Hey,
I had discovered you can emulate the mvexpand function to avoid its limitation configured by the limits.conf
You just have to stats by the multivalue field you were trying to mvexpand, like so:
| stats values(*) AS * by <multivalue_field>
That's it, (edit:) assuming each value is a unique value such as a unique identifier. You can make values unique using methods like foreach to pre-append a row-based number to each value, reverse join it, then use split and mvindex to remove the row numbers afterwards. (/Edit.)
Stats splits up <multivalue_field> into its individual rows, and the use of values(*) copies data across all rows.
As an added measure, you can make sure to avoid unnecessary _raw data to reduce memory use with an explicit fields just for it.
It was in my experience, it turned out using | fields _time, * trick does not actually remove every single Splunk internal fields. Removing _raw had to be explicit.
| fields _time, xxx, yyy, zzz, <multivalue_field>
| fields - _raw
| stats values(*) AS * by <multivalue_field>
The above strategy minimizes your search's disk space as much as possible before expanding the multivalue field.

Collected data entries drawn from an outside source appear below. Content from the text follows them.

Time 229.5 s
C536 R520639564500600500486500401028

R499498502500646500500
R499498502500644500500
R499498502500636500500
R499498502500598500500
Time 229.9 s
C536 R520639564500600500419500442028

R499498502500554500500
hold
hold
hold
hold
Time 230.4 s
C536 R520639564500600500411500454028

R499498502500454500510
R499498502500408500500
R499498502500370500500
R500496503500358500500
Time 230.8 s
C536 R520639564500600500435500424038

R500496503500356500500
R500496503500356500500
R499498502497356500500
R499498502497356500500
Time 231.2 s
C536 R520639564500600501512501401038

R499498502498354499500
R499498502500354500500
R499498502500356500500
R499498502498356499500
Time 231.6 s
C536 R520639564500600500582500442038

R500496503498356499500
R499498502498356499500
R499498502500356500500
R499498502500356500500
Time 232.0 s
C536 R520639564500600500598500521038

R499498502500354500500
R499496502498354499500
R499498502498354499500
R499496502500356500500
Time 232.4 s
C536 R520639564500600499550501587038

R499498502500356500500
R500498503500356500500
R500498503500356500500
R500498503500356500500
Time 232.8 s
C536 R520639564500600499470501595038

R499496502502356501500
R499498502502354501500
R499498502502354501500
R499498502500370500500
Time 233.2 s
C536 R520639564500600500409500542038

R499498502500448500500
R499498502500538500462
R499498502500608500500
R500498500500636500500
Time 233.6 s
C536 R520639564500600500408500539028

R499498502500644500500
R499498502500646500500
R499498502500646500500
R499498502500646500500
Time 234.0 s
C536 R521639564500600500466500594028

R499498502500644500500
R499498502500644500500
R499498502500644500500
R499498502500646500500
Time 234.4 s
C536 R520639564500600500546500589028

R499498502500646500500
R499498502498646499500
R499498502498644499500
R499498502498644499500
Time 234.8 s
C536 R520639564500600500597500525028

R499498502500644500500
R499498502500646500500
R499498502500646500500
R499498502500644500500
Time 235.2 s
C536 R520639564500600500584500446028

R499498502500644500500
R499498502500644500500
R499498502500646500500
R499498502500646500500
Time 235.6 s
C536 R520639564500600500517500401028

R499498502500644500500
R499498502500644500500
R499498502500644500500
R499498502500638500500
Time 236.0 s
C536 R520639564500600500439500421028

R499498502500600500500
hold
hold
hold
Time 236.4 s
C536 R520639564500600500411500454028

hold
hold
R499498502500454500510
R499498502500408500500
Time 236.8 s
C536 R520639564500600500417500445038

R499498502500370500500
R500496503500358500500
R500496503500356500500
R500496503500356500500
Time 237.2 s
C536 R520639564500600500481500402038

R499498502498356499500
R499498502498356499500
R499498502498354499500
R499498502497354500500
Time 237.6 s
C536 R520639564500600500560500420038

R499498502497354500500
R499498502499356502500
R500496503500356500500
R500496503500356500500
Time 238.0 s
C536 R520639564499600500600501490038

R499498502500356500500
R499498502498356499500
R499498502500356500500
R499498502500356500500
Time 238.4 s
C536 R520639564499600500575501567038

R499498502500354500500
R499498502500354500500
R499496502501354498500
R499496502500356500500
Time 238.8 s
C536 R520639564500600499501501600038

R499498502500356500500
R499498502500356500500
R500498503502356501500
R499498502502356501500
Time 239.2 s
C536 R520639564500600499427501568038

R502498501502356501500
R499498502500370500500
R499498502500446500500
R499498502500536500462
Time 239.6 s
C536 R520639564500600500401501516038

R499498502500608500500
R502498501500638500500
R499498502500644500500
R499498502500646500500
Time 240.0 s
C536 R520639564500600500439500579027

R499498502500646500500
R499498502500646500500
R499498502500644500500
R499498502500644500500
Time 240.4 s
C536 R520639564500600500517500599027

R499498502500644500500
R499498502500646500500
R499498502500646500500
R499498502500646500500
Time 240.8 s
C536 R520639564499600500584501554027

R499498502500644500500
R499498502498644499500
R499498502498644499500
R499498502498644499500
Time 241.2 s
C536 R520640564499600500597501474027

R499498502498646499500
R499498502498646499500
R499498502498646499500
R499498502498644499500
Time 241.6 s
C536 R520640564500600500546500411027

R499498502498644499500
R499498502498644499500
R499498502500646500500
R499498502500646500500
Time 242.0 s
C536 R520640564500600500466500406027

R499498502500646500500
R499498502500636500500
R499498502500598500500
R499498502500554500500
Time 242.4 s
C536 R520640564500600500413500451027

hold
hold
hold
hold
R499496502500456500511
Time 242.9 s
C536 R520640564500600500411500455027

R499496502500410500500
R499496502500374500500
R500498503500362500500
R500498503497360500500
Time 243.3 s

This solution only works if all the values in the multivalue field are unique across all instances of the field. For example:
| makeresults count=10
| eval mv=mvrange(0,(random()%5)+1)
| streamstats count as row
| stats values(*) as * by mv
This produces only 5 events instead of between 10 and 50 events which mvexpand of mv would have done
Test post. Wasn't able to post?
Edit: Okay, it works. Yes that is an caveat to bring up. Fortunately, you can use a foreach with an iterator to make each value in the multivalue unique. I'm thinking it is something like the following. I'm sure its not impossible to add a custom unique identifier to each value in mv field nonetheless.
| eval iterator=0
| foreach <multivalue_field>
[eval iterator=iterator+1, <<ITEM>>=iterator."-".<<ITEM>>]
``` Warning: Did not test this yet ```
Then you can perform the reverse stats join, and use split() and mvindex() to parse out your actual values without needing regex!
You are correct, I was indeed working with a multivalue of unique identifiers which is why it worked for me.